Create drill plan via the RPA platform’s tool market.

Configure execution environment, select target application and instance IP.

Execute the drill during the scheduled window after approval.

Blue Team Steps

Investigate alerts to locate the faulty instance.

Apply recovery measures, such as restarting services, to restore normal performance.

2.2 Initial Drill Practice

Preparation Phase : Define objectives, select scenarios, applications, and machines, generate a drill plan, and inform relevant personnel. Risk assessment is crucial; early drills may involve simple faults like high CPU or memory, while later stages introduce network latency or process termination.

Execution Phase : Inject faults, monitor logs and metrics. Example: a JSF interface delay of 100 ms (timeout 50 ms) results in 100 % failure rate during the injection period.

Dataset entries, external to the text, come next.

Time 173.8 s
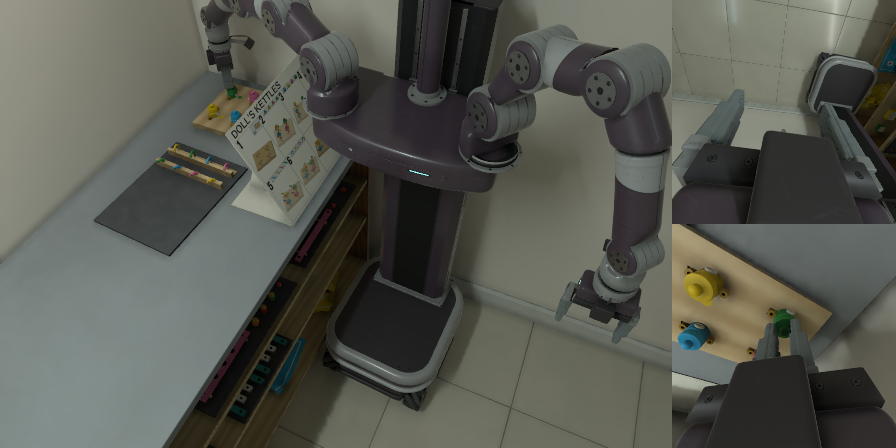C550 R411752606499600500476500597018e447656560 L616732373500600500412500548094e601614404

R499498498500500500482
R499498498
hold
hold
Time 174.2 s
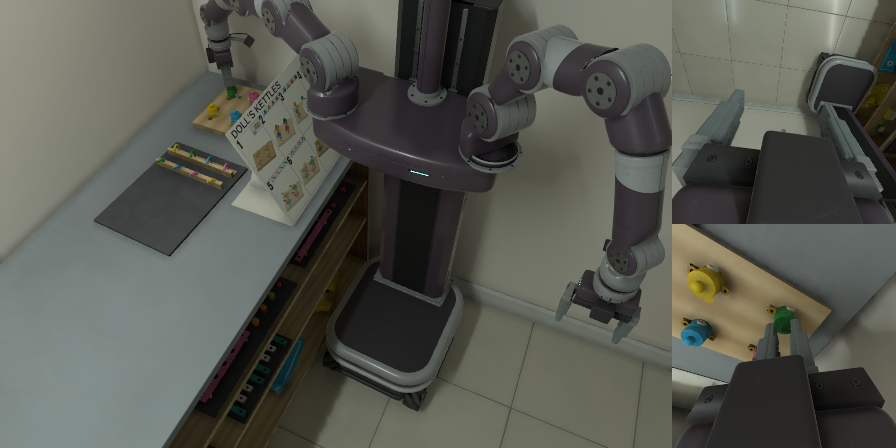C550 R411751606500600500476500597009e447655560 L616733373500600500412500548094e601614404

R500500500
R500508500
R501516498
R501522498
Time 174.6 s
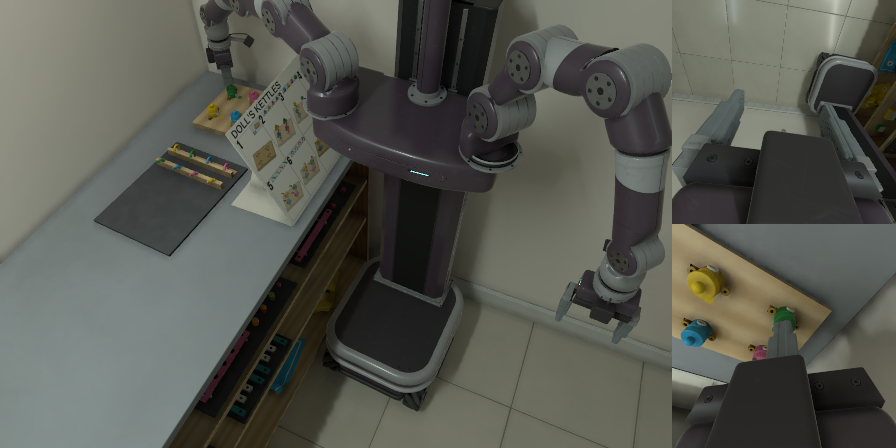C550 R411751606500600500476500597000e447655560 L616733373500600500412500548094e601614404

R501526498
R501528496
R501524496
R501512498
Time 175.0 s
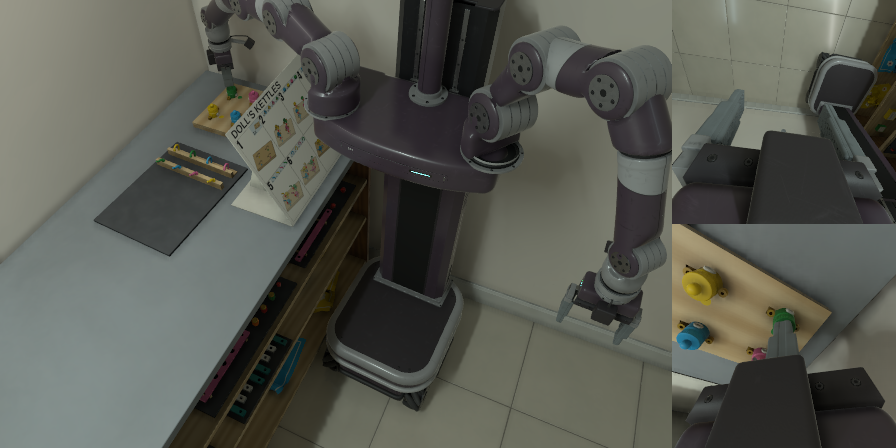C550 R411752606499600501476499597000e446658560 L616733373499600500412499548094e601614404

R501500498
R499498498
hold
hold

Recovery Phase : Detect and locate faults via alerts, restart services, and verify that availability and performance indicators return to normal.

Review Phase : Identify improvement points, such as delayed alarm emails for CPU overload and missing failure‑threshold alerts for JSF timeouts, and update alerting strategies accordingly.

3. Practical Details

3.1 Typical Drill Scenarios – The platform provides ready‑made scenarios that reduce learning cost and increase efficiency.

3.2 Important Assessment Metrics – After a drill, record process steps and metric changes, focusing on the timeliness of fault discovery, localization, and recovery, as well as overall fault tolerance and alert coverage.

3.3 Risk Control – To limit potential damage, control the scope of drills, conduct thorough risk assessments, and implement preventive measures such as multi‑channel alerts (phone, DingTalk) and defined failure thresholds.

Conclusion

By simulating real‑world anomalies through chaos drills, teams can uncover hidden issues early, enhance high‑availability, and strengthen emergency response capabilities.